Jack lived with his mother in deep poverty. Their home held more worry than warmth, and the cow was all they had left between them and starvation. One morning, Jack was sent to sell her at market. He did not.
On the road, Jack met a strange man who offered him a handful of beans in exchange for the cow. Magical beans, he claimed. Jack believed him. Whether from foolishness or hope, history never bothered to clarify.
Alice lifted a brow.
“Hope makes fools of mortals far more efficiently than lies.”
Jack returned home with nothing but beans. His mother, furious and afraid, threw them out the window. That night, while the household slept, the beans took root. By morning, a beanstalk had grown so tall it vanished into the clouds.
Jack climbed it.
Above the clouds stood a great house, and within it lived a giant and his wife. The giant was fearsome, his voice shaking the walls as he thundered his famous warning. Jack hid while the giant ate, drank, and fell asleep.
And then Jack stole.
First, a bag of gold.
Alice did not rush this part.
“Do not let anyone tell you otherwise,” she said softly. “This is theft. The tale does not pretend it is anything else.”
Jack escaped down the beanstalk and brought the gold home. His mother rejoiced. Their hunger eased. Comfort returned.
But Jack went back.
The second time, he stole a hen that laid golden eggs. Again, the giant chased him. Again, Jack escaped. Prosperity followed.
Alice sighed into her tea.
“Notice how quickly necessity becomes appetite.”
Jack climbed the beanstalk a third time. This time, he took the harp that sang when touched.

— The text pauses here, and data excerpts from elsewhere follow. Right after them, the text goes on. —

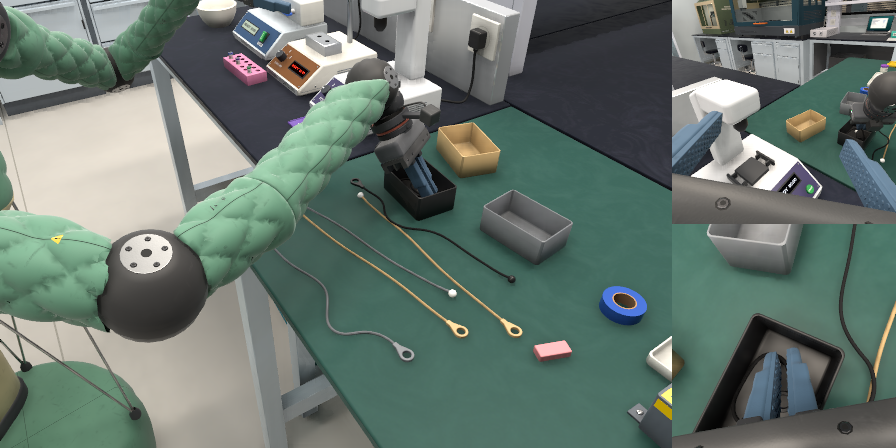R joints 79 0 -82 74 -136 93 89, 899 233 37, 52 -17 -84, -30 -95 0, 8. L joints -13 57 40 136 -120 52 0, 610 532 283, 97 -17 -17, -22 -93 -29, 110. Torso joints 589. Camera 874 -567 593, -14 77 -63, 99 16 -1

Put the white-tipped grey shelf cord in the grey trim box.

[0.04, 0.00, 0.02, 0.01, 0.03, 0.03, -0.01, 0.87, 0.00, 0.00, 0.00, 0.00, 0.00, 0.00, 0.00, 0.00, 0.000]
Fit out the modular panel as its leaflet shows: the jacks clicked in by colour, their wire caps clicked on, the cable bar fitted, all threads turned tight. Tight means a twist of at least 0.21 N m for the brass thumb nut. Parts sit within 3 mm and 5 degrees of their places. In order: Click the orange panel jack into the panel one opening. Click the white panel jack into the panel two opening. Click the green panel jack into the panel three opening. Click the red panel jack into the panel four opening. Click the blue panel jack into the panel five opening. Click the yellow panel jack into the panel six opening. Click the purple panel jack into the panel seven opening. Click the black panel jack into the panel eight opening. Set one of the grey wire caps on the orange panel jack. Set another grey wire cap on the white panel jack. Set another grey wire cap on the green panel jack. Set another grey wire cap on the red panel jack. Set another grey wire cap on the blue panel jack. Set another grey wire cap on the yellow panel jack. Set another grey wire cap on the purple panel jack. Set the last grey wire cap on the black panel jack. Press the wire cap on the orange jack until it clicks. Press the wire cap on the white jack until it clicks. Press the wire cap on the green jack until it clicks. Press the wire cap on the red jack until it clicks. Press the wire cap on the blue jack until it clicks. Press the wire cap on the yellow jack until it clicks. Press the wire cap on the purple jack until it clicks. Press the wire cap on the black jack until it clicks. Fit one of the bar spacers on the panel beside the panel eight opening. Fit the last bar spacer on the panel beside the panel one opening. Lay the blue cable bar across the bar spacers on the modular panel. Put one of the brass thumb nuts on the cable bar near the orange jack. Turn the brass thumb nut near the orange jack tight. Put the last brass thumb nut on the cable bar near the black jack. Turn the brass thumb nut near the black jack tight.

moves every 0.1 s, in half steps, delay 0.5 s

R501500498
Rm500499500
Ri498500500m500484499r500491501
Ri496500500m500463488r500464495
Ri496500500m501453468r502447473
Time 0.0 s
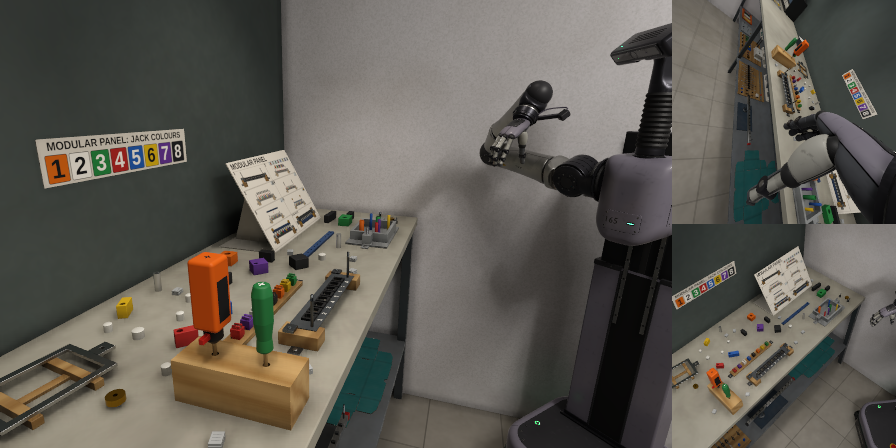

The harp cried out, waking the giant, who chased Jack with thunderous fury. Jack fled down the beanstalk, the giant following close behind.
When Jack reached the ground, he seized an axe and struck the beanstalk again and again until it fell. The giant tumbled from the sky and was killed.
Silence followed.
“That,” Alice said, setting her cup down, “is where the story ends.”
Jack and his mother lived comfortably after that. The beanstalk never grew again. The giant never returned. No judgment is passed. No lesson is spelled out neatly.
Alice leaned forward.
“This is not a tale about bravery. Nor is it a tale about justice. It is a story about hunger, risk, and a boy who survives because the world lets him.”
She smiled faintly.
“Fairy tales are not moral instructors. They are records of what happens.”
Alice raised her teacup.
“Drink that in.”
Alice, Queen of Ink & Lore
Weaver of Stories, Witness to Truth
Editorial Note from Pip, Assistant to the Mad Tea Mistress
Jack and the Beanstalk is a traditional English fairy tale with roots in oral storytelling. The most widely known written version was published by Joseph Jacobs in 1890, though earlier variants existed across Britain.
In older tellings, Jack’s actions are not softened, and the giant is not reimagined for sympathy. The tale reflects the harsh realities of poverty and survival rather than modern moral comfort.
Alice has presented a faithful retelling, restoring the story’s original bluntness without altering its events or outcome.
Folklore does not explain itself. It simply remembers.